May 1, 2005 @ 4:47 pm | Comment
3 By Tom Vamvanij
Kyle:
Nevertheless he made Michael Moore die a horrible death in Team America, so perhaps we can discern prevailing rightism in his leftism embedded in his general…
Please. If we can’t break away from the tyranny of the Left-Right dichotomy when talking about South Park creators, we probably never will. Many people (like Frank Rich) will see no problem with that, of course, but I do think it’s a real shame.
Anyway, for those who insist, here’s what the South Park duo thinks about what Americans call “conservatives” and “liberals”, in their own words:
And if you follow the link, you’ll find that the poster isn’t exactly a “neo-con” trying to co-opt them.
Also, just for the record, here’s Stone and Parker’s account of their Michael Moore experience:
Now is it any surprise that Matt Stone is a registered Republican? While I would never call these guys “conservatives”, I can almost — American political terminologies being weird as they are — understand why some people might take to calling them “South Park conservatives”.
P.S. Bill Frist is a “far-right caricature”, Richard? That’s actually something I could agree with, but I’m afraid “caricature” means different things to us.
May 2, 2005 @ 5:11 am | Comment
4 By Tom Vamvanij
By the way, Trey Parker is a registered Libertarian, which probably means he is a libertarian.
May 2, 2005 @ 5:41 am | Comment
5 By richard
I never said he is not a libertarian. I said I think he’s more an anarchist than anything else. He goes after Moore in Team America, he goes after the Frist evangepsychos in the Schiavo spoof. Liberal or conservative, they are all fair game. Think about their ongoing and merciless satire of hunters, a clear snipe at NRA gun nuts. Equal opportunity satirists — no one is safe, and I don’t think either can be classified as conservative or liberal.
May 2, 2005 @ 10:05 am | Comment
6 By lirelou
My Gawd! Break away from the tyranny of the Left-Right dichotomy? What the hell do you and Richard expect us to do next, Mr. Vamvanij? Reason??? Where is the “Duque de Alba” when you need him? Or at least, the Grand Inquisitor!
Rovery!
May 2, 2005 @ 10:58 pm | Comment
7 By Jing
I think you guys are making things overly political and nuanced when they aren’t. The creators of South Park aren’t libertarians or anarchists, they are overgrown kids with a pottymouthed sense of humour taking advantage of contemporary pop cultural perceptions and mercilessly satirizing them.
May 3, 2005 @ 2:41 am | Comment
8 By richard
No Jing, they are muyh more than overgrown kids. They are that, too, which is why they are so endlessly creative. But every episode has a deep moral message, and most of the humor is pointed at topical political/social issues, from antisemitism to liberal elitism to terrorism.
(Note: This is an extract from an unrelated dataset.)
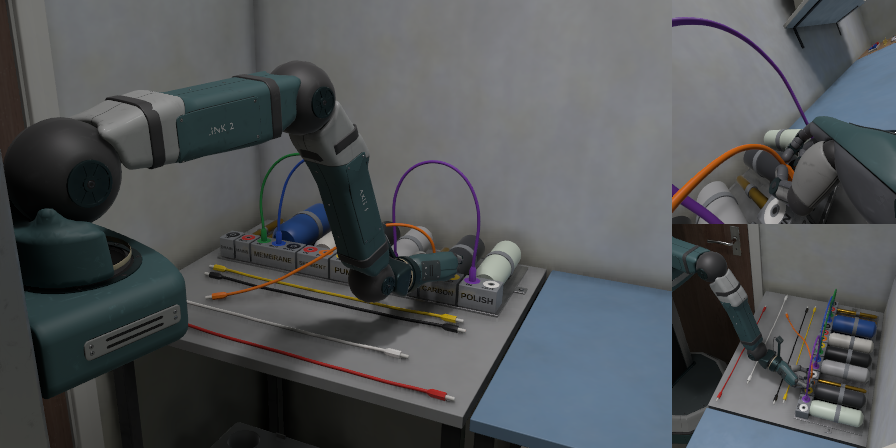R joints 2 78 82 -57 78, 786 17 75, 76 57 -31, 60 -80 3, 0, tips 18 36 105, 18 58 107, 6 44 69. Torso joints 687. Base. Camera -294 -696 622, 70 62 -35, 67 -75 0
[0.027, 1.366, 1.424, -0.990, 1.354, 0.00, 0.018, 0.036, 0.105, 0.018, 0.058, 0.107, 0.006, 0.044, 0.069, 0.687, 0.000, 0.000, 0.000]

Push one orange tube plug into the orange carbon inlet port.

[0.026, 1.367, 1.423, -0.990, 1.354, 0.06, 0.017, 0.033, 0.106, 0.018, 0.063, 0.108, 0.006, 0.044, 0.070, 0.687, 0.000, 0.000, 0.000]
The humor is on a very adult level.
May 3, 2005 @ 1:30 pm | Comment
9 By David Mercer
They came out of Boulder, CO, sippin’ coffee at Penny Lane coffeehouse like all the other real hardcore freaks used to chill. The freak population in those parts is very, very small and weak now compared to even 10 years ago.
But of COURSE they talked to The Fat One, if nothing else to see if they could find something to poke fun at!
Boulder is a great place to hone satirical insticts, liberal AND conservative gasbags to offend in a small radius! Tucson is a bit like that, as is Austin and some other places. MUCH more lively than some places, where you only get to poke fun at one end of the idiocy spectrum.